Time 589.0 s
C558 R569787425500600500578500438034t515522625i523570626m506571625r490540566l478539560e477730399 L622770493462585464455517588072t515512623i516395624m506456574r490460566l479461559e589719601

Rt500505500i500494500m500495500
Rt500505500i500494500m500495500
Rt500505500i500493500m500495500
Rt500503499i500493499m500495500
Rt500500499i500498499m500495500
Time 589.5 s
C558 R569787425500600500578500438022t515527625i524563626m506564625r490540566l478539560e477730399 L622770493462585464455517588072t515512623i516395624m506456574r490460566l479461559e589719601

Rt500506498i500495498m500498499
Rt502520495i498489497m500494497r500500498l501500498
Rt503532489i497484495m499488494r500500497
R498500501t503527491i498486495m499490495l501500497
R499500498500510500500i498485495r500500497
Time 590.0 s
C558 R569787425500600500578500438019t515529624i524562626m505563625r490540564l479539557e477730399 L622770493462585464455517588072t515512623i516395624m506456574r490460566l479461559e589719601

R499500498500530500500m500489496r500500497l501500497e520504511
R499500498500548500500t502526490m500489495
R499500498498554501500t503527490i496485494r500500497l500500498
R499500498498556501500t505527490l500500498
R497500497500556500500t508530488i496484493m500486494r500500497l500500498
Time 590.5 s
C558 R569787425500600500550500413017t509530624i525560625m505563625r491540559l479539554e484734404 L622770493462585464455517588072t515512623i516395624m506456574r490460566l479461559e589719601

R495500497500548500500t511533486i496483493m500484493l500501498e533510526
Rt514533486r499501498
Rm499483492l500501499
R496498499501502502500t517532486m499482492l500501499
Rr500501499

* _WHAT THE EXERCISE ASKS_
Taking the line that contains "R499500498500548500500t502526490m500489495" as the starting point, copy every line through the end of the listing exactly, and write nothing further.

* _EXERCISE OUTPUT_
R499500498500548500500t502526490m500489495
R499500498498554501500t503527490i496485494r500500497l500500498
R499500498498556501500t505527490l500500498
R497500497500556500500t508530488i496484493m500486494r500500497l500500498
Time 590.5 s
C558 R569787425500600500550500413017t509530624i525560625m505563625r491540559l479539554e484734404 L622770493462585464455517588072t515512623i516395624m506456574r490460566l479461559e589719601

R495500497500548500500t511533486i496483493m500484493l500501498e533510526
Rt514533486r499501498
Rm499483492l500501499
R496498499501502502500t517532486m499482492l500501499
Rr500501499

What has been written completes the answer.